The Company’s consolidated balance sheet at September 30, 2013 reflected cash of $17.8 million, as compared to $19.8 million at June 30, 2013, as cash generated from operations was more than offset by the distribution of our partner’s share of year-to-date Pernix-Serka L.P. earnings and reduction of our total debt from $2.7 million to $2.5 million, reflecting repayment of the a portion of debt incurred in connection with the purchase of our corporate headquarters property in March of this year. Total stockholders’ equity decreased to $7.9 million at September 30, 2013 from $15.0 million at June 30, 2013, reflecting the net loss generated by the increase in the valuation allowance on deferred tax assets (a non-cash item), as well as the aforementioned distribution of our partner’s share of earnings in Pernix-Serka L.P. Construction backlog declined slightly to $53.0 million, as compared to $59.6 million at the end of the second quarter, reflecting significant progress on our existing construction contracts, net of additional contractual commitments in our construction segment. The Company recently began performance on two new contracts and will begin work on a third recent award in the fourth quarter of 2013, which will generate opportunities to penetrate new geographic areas, diversify our customer base, and broaden strategic relationships.
“Our financial condition remains solid, both in terms of liquidity and debt levels.

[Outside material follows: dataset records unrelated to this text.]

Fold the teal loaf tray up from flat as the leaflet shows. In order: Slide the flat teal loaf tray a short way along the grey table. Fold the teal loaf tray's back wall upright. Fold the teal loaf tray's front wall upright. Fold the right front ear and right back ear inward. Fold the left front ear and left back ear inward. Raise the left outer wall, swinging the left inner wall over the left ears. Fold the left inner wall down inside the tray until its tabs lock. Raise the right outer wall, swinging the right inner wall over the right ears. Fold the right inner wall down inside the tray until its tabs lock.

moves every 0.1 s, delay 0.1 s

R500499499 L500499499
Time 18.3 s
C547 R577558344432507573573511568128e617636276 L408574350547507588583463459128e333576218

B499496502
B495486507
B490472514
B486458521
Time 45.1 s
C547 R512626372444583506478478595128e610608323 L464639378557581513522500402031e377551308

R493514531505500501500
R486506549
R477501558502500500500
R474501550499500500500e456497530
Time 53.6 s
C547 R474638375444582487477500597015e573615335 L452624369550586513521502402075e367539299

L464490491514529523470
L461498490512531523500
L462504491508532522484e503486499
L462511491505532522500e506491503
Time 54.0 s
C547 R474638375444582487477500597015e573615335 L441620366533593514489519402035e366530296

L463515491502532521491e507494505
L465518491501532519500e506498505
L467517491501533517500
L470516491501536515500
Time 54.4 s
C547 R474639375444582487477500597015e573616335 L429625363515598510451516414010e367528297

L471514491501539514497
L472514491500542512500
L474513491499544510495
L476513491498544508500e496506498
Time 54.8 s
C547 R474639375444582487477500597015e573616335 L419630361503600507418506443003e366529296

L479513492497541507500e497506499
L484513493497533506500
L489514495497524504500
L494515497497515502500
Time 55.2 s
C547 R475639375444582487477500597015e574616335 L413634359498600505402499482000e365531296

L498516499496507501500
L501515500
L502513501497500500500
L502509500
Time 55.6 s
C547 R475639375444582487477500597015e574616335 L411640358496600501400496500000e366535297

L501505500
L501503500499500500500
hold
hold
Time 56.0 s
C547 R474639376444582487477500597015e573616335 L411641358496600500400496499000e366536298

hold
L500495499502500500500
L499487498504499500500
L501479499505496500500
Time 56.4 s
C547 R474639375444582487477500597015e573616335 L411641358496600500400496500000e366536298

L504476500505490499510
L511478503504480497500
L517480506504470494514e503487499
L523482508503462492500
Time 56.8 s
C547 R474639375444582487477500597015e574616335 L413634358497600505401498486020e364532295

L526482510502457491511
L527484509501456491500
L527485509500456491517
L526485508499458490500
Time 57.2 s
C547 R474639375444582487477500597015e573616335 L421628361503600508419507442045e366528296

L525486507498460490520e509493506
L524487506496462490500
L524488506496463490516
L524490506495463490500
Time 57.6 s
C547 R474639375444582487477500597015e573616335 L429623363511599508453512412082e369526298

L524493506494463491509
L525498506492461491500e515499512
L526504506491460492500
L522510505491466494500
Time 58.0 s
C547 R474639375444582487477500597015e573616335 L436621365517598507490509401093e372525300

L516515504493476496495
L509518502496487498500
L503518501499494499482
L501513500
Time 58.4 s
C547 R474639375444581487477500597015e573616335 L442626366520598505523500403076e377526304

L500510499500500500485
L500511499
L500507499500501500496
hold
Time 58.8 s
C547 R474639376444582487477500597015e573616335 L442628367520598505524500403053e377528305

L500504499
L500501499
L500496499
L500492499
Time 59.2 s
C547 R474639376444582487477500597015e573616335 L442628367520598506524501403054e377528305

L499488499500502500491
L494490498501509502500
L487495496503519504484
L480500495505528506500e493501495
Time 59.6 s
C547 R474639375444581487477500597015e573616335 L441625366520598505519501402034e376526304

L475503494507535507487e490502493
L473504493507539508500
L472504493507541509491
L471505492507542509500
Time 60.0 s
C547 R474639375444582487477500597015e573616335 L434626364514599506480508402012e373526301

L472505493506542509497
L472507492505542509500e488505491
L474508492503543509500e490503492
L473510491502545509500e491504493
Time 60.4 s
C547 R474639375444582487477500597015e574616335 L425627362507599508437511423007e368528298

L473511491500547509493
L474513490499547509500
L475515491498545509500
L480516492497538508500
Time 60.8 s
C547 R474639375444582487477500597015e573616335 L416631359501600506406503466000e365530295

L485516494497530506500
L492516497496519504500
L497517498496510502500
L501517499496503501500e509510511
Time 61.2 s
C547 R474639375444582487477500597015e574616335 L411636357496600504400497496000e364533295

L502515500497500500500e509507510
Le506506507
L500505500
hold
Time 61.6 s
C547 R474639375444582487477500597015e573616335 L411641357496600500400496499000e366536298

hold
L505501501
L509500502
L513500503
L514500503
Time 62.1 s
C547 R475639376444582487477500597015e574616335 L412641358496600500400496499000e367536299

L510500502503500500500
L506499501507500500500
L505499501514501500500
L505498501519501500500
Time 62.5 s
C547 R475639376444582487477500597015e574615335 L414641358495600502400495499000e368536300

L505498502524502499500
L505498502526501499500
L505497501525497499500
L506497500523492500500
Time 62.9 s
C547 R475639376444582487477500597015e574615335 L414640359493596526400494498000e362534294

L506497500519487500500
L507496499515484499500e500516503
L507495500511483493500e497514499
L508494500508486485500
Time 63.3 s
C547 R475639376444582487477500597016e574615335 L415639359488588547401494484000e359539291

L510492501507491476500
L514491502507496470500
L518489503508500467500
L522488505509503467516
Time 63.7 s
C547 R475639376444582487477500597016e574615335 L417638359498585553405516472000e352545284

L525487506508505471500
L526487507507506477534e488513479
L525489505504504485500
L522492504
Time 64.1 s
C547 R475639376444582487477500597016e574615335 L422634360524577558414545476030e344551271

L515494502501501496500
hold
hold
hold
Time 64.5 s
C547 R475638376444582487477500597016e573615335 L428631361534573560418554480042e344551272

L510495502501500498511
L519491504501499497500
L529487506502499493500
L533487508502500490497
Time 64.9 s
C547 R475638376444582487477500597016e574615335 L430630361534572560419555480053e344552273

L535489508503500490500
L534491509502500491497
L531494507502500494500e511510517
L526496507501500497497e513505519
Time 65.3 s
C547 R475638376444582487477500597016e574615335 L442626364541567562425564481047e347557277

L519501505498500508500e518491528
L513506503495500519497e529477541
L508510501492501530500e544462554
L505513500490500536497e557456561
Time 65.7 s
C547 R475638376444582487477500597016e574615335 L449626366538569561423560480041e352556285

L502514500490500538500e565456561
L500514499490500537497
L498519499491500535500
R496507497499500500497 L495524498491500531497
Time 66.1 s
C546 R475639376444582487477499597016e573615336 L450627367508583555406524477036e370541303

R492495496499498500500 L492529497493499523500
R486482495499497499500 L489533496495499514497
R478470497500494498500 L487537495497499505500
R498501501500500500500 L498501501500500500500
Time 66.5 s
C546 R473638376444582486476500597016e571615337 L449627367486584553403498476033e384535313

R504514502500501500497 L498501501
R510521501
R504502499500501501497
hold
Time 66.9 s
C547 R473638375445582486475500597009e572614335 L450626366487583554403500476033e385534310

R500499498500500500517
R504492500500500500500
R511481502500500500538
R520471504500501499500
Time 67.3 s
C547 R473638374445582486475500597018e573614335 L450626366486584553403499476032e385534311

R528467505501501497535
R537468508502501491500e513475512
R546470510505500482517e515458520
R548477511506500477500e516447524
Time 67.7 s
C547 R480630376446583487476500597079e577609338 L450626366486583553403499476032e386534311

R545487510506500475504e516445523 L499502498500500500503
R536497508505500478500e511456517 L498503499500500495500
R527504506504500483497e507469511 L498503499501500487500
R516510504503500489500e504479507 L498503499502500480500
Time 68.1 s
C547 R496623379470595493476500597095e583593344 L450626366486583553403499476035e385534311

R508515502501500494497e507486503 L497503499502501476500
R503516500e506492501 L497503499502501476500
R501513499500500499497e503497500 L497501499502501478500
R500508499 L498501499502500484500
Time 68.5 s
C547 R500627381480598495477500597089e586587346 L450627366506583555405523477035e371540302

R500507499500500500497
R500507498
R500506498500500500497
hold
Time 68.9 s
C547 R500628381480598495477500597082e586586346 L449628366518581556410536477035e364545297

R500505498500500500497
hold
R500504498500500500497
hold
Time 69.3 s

Management continues to focus on strengthening our balance sheet with additional capital and executing our strategic plan within both business segments to drive growth and continued operating profitability,” said Zayed. “We have a long-term perspective and remain committed to creating value for our shareholders, and we will continue to pursue attractive opportunities that will be accretive to our earnings.”
The Company filed its Form 10-Q with the Securities and Exchange Commission on November 19, 2013, which incorporates its unaudited financial statements and notes thereto for the quarter and nine months ended September 30, 2013.
About Pernix Group, Inc.
Pernix Group, Inc. is a global company with its headquarters in Lombard, Illinois. The Company is engaged in two primary operating business segments: construction services as a Design-Build General Contractor in the Federal and Government market; and building, managing and investing in Power Generation Projects as an Independent Power Producer. Pernix has full-scale construction and management capabilities, with operations in Africa, the Middle East, and the South Pacific. Pernix Group, Inc. common stock is traded on the over-the-counter bulletin board (OTCBB) under the symbol PRXG. Additional information is available at www.pernixgroup.com.
Certain of the statements made in this press release are forward-looking statements within the meaning of the Securities Litigation Reform Act of 1995. Such statements involve certain risks and uncertainties that could cause actual results to differ materially from those in the forward-looking statements. Potential risks and other factors that could cause or contribute to actual results differing materially from such forward-looking statements are discussed in greater detail in the Company’s filings with the U.S. Securities and Exchange Commission.